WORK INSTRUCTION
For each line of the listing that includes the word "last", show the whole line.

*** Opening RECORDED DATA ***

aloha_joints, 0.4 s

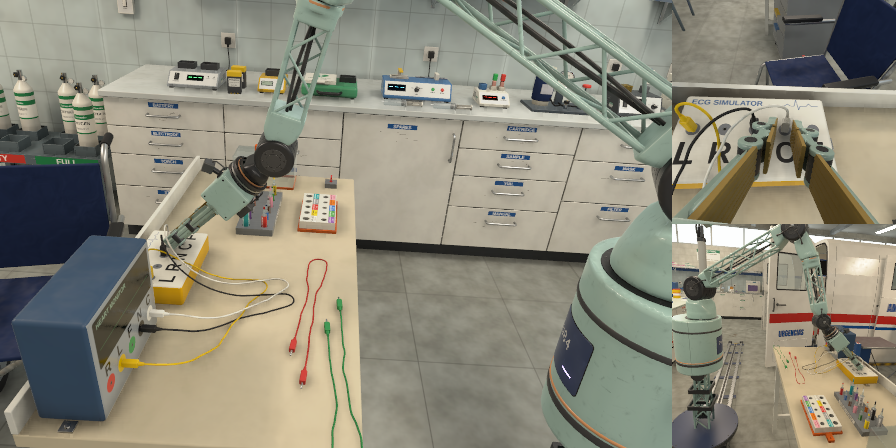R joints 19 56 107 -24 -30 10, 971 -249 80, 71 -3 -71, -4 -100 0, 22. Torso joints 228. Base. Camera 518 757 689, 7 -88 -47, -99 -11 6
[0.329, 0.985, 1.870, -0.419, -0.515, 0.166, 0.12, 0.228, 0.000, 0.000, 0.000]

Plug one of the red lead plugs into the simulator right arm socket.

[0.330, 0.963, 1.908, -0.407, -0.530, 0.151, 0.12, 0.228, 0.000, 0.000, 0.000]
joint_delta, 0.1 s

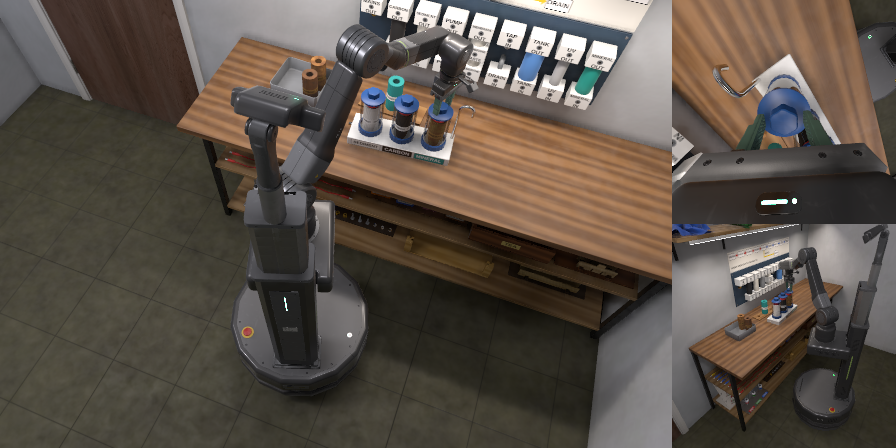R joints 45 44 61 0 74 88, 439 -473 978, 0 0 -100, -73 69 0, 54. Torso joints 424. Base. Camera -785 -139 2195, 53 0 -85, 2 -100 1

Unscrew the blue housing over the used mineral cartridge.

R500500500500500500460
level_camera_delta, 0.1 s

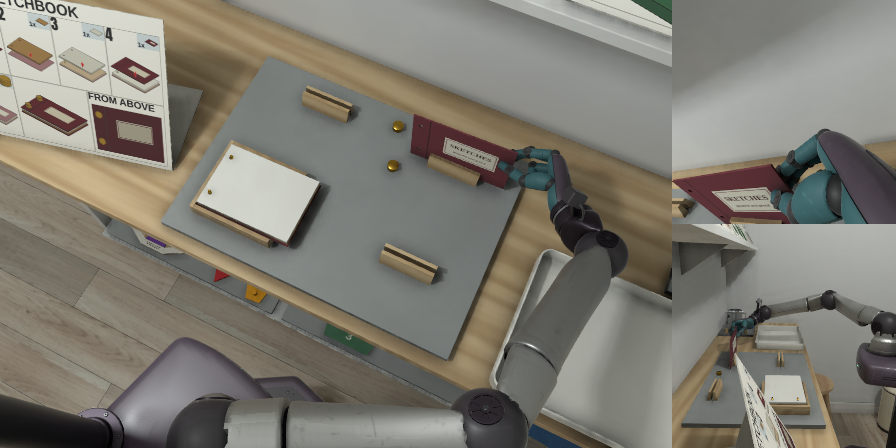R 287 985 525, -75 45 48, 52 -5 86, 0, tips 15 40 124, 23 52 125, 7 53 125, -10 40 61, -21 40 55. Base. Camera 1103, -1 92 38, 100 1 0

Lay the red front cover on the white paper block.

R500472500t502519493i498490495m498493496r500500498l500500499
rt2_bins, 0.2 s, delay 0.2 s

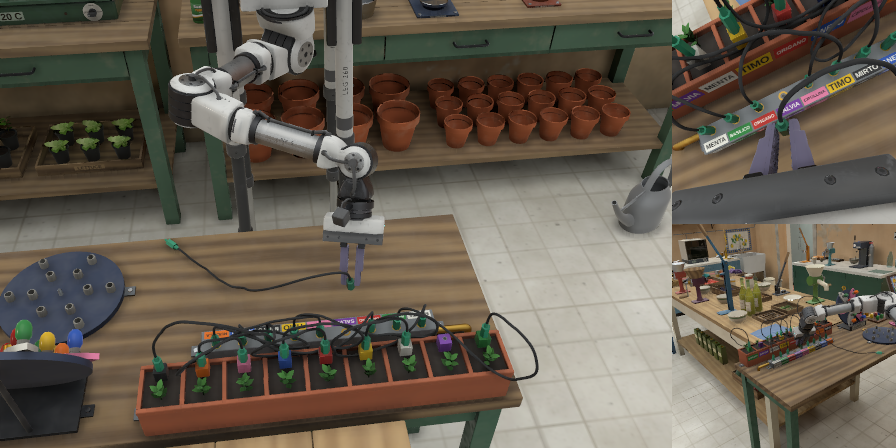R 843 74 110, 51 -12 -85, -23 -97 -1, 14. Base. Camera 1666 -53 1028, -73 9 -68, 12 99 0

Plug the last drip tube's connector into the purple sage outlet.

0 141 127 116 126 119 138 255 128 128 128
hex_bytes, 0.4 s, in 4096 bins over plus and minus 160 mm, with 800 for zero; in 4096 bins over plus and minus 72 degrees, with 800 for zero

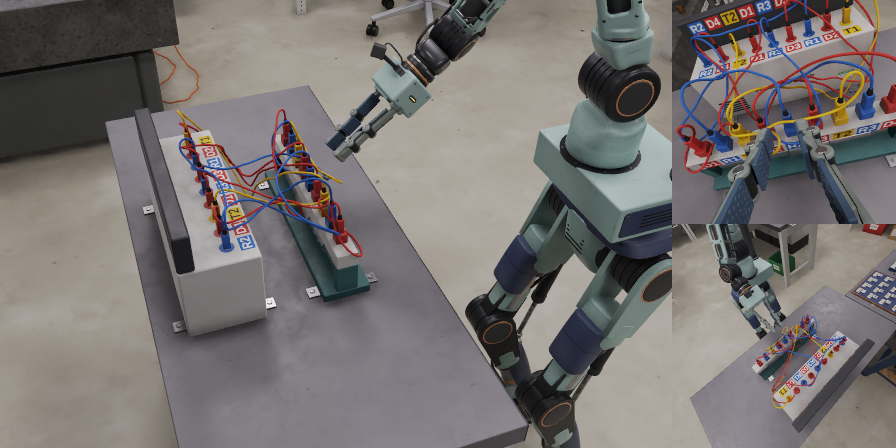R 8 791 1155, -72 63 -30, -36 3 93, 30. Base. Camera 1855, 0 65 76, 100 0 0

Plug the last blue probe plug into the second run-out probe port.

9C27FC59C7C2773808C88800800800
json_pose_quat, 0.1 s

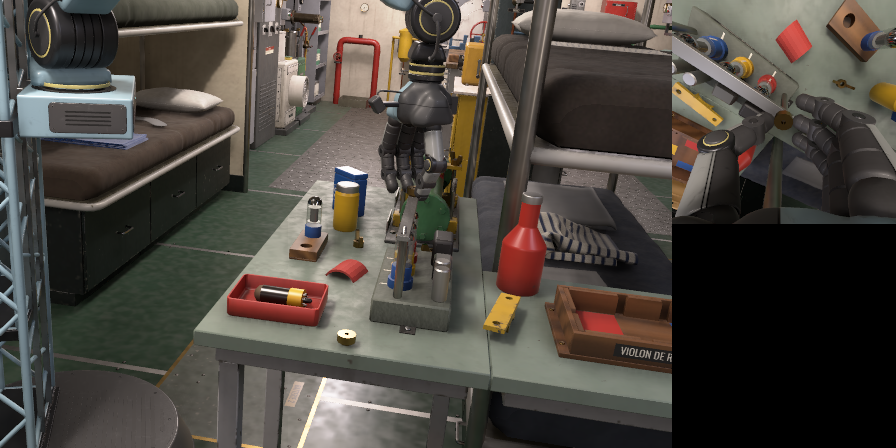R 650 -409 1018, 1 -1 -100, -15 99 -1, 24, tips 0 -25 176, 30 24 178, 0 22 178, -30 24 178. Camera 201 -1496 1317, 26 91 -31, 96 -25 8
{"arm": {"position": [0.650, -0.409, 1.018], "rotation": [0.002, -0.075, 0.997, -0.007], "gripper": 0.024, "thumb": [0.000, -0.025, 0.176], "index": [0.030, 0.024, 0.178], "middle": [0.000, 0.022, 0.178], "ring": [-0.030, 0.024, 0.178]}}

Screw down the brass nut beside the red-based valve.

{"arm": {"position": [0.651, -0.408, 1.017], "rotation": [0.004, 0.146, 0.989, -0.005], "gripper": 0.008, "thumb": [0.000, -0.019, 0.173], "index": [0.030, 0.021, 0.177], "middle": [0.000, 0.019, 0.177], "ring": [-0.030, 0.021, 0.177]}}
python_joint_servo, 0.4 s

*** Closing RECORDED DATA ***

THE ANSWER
Plug the last drip tube's connector into the purple sage outlet.
Plug the last blue probe plug into the second run-out probe port.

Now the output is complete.